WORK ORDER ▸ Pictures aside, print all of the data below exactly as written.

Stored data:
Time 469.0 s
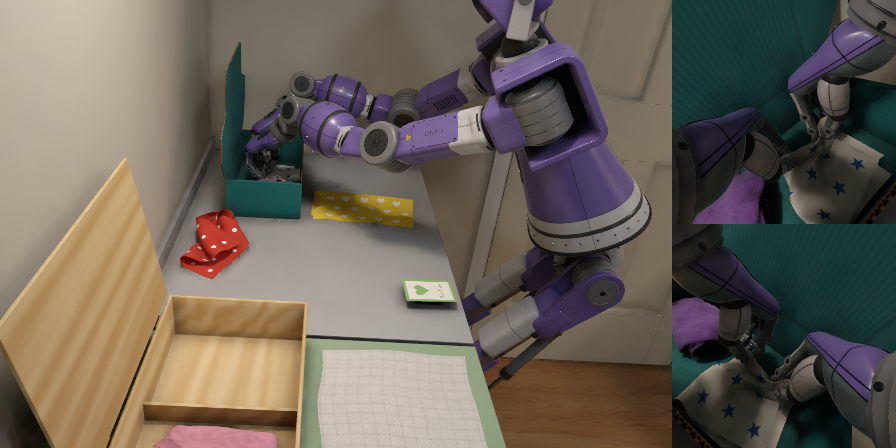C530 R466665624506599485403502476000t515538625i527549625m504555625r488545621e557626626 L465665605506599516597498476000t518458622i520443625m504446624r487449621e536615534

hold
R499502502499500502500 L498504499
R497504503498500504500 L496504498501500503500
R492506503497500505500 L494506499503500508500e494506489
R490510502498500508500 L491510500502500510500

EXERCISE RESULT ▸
Time 469.0 s
C530 R466665624506599485403502476000t515538625i527549625m504555625r488545621e557626626 L465665605506599516597498476000t518458622i520443625m504446624r487449621e536615534

hold
R499502502499500502500 L498504499
R497504503498500504500 L496504498501500503500
R492506503497500505500 L494506499503500508500e494506489
R490510502498500508500 L491510500502500510500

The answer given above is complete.